Vandaag is het bij de keuze van een specifieke toepassing moeilijk om te weten wat het energieverbruik is van een opdracht. Los daarvan is het altijd goed om zuinig om te springen met AI. Voor eenvoudig opzoekingswerk volstaat een veel minder energie-instensieve zoekmachine vaak.
Daarnaast kan een goed doordachte prompt het aantal pogingen om tot een gewenst antwoord te komen verminderen. Lees hier het verslag van de VVJ Academy-workshop over prompten.
En tenslotte verbruikt het genereren van afbeeldingen nog veel meer dan tekst. Wie hier bewust mee omspringt kan zijn verbruik aanzienlijk verlagen.
Blijf achterdochtig
“Een taalmodel neemt gewoon enorm veel tekst van het internet, stopt dat allemaal in een blender en puzzelt nieuwe dingen bij elkaar. Maar het heeft geen enkel besef van wat waar is en wat niet waar is. Puur door de aard van de technologie kan je dat niet gebruiken om betrouwbare nieuwsberichten te schrijven”, aldus auteur, onderzoeker en AI-strateeg Jens Meijen.

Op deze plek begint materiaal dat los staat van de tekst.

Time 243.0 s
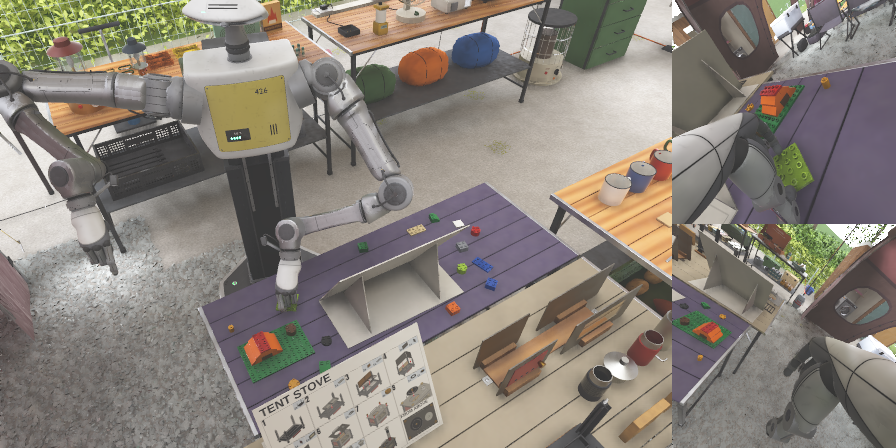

Flagrant zijn de hallucinaties, chatbots die in mooie volzinnen klinkklare nonsens uitkramen. De technologie evolueert echter snel, en hallucinaties komen al minder frequent voor dan 1 of 2 jaar gelden.
Veel subtieler is de vooringenomenheid die in taalmodellen vaak ingebakken zit, omdat ze niet op een evenwichtige manier gevoed zijn, of zelfs bewust in een bepaalde richting worden gestuurd. Om te zwijgen van censuur, zoals de Chinese chatbot Deepseek die nog nooit van het Tiananmen-protest van 1989 had gehoord.
Zoals steeds in de journalistiek geldt ook hier dat alle info kritisch geverifieerd moet worden.